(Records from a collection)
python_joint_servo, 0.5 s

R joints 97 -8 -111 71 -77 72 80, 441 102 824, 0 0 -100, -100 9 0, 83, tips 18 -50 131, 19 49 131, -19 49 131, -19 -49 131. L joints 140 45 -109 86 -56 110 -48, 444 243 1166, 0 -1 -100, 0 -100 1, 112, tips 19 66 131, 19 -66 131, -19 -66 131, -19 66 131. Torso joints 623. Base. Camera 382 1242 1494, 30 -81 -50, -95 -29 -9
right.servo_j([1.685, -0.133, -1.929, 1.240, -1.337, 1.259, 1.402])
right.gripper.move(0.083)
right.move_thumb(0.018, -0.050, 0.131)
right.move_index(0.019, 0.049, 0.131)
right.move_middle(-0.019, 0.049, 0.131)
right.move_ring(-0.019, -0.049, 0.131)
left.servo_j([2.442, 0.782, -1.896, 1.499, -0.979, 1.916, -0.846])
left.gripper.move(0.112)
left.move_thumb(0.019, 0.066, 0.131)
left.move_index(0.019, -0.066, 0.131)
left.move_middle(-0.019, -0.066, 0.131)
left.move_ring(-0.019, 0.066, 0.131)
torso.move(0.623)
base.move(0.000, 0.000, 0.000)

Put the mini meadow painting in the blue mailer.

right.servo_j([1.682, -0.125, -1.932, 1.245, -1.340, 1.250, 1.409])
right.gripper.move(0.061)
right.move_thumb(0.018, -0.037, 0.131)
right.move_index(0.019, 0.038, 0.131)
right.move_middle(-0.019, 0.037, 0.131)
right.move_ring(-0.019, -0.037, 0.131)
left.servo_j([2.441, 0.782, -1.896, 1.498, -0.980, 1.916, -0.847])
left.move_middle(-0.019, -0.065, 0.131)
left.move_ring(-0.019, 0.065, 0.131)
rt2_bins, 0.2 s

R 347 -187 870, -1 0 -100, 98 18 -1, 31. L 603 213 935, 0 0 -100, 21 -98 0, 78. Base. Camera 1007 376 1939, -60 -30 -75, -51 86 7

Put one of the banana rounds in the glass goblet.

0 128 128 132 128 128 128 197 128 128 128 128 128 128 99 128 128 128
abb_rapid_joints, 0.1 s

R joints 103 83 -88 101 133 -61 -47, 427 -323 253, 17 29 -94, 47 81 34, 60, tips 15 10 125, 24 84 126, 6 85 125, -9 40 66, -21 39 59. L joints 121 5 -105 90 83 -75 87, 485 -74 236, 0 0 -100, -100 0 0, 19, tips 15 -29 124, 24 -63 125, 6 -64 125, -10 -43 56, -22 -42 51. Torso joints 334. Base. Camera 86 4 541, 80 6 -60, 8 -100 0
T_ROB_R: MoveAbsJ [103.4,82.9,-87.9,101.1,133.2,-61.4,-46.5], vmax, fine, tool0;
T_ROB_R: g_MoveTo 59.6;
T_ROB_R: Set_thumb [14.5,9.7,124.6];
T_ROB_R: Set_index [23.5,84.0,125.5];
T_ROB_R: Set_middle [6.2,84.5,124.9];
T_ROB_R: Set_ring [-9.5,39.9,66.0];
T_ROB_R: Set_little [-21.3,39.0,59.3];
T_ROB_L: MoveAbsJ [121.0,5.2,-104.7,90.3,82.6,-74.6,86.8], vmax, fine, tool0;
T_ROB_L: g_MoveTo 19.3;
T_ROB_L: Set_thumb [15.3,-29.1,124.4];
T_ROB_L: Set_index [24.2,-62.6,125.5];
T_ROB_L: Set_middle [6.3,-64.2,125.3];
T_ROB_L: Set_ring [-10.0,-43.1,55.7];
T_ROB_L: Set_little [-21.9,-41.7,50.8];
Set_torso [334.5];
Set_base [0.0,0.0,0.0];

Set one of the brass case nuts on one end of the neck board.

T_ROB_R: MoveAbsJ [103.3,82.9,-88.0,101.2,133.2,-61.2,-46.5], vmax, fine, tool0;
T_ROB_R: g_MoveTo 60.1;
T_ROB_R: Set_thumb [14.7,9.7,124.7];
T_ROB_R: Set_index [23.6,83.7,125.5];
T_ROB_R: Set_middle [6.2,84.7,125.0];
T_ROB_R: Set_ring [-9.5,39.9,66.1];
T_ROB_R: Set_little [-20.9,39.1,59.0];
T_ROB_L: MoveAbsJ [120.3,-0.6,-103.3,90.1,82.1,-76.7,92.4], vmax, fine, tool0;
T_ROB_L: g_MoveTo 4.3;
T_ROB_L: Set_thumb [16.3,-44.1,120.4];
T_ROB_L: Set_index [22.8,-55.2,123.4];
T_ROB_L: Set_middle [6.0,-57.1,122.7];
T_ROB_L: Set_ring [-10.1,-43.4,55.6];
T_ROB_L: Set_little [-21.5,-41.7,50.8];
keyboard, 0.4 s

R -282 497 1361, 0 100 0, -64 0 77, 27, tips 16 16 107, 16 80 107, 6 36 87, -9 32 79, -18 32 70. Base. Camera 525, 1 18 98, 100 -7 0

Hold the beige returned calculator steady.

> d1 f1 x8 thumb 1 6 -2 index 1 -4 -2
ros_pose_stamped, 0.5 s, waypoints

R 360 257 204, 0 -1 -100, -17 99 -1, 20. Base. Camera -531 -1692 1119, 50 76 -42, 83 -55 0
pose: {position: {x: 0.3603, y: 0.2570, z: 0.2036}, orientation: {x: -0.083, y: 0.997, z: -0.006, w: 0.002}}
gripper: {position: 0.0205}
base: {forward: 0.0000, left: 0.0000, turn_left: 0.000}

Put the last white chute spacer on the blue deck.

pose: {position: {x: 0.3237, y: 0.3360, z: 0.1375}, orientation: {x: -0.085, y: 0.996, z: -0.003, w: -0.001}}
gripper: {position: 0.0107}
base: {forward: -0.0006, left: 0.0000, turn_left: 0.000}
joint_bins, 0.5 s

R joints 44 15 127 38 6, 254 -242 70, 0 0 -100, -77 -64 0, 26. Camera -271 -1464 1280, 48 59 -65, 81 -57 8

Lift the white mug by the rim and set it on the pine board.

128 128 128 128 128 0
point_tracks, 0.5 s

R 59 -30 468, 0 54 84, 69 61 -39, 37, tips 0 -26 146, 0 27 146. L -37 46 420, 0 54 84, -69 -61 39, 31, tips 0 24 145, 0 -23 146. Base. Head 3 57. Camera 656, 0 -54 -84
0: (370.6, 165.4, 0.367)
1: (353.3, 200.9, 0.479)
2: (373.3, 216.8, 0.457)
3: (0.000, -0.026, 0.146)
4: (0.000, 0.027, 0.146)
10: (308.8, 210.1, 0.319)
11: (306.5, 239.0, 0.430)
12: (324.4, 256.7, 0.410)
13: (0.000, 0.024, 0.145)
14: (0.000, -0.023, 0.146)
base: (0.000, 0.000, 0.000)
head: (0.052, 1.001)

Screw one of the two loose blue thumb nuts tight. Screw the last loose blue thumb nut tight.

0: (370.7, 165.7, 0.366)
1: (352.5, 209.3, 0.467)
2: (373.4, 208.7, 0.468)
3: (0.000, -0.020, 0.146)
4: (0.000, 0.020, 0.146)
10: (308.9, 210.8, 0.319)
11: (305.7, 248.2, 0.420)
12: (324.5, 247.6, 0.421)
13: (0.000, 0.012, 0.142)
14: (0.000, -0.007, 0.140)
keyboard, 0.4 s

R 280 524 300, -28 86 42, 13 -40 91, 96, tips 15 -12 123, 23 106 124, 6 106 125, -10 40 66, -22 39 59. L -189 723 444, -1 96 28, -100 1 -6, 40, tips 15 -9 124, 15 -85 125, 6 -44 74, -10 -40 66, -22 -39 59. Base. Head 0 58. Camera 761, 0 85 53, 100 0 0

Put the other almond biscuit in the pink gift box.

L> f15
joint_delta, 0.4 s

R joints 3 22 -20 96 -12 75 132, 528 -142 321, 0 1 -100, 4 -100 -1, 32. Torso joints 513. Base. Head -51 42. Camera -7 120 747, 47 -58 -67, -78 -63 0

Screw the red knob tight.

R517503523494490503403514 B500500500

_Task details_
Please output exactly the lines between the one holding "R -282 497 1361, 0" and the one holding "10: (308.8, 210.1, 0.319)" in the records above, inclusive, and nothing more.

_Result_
R -282 497 1361, 0 100 0, -64 0 77, 27, tips 16 16 107, 16 80 107, 6 36 87, -9 32 79, -18 32 70. Base. Camera 525, 1 18 98, 100 -7 0

Hold the beige returned calculator steady.

> d1 f1 x8 thumb 1 6 -2 index 1 -4 -2
ros_pose_stamped, 0.5 s, waypoints

R 360 257 204, 0 -1 -100, -17 99 -1, 20. Base. Camera -531 -1692 1119, 50 76 -42, 83 -55 0
pose: {position: {x: 0.3603, y: 0.2570, z: 0.2036}, orientation: {x: -0.083, y: 0.997, z: -0.006, w: 0.002}}
gripper: {position: 0.0205}
base: {forward: 0.0000, left: 0.0000, turn_left: 0.000}

Put the last white chute spacer on the blue deck.

pose: {position: {x: 0.3237, y: 0.3360, z: 0.1375}, orientation: {x: -0.085, y: 0.996, z: -0.003, w: -0.001}}
gripper: {position: 0.0107}
base: {forward: -0.0006, left: 0.0000, turn_left: 0.000}
joint_bins, 0.5 s

R joints 44 15 127 38 6, 254 -242 70, 0 0 -100, -77 -64 0, 26. Camera -271 -1464 1280, 48 59 -65, 81 -57 8

Lift the white mug by the rim and set it on the pine board.

128 128 128 128 128 0
point_tracks, 0.5 s

R 59 -30 468, 0 54 84, 69 61 -39, 37, tips 0 -26 146, 0 27 146. L -37 46 420, 0 54 84, -69 -61 39, 31, tips 0 24 145, 0 -23 146. Base. Head 3 57. Camera 656, 0 -54 -84
0: (370.6, 165.4, 0.367)
1: (353.3, 200.9, 0.479)
2: (373.3, 216.8, 0.457)
3: (0.000, -0.026, 0.146)
4: (0.000, 0.027, 0.146)
10: (308.8, 210.1, 0.319)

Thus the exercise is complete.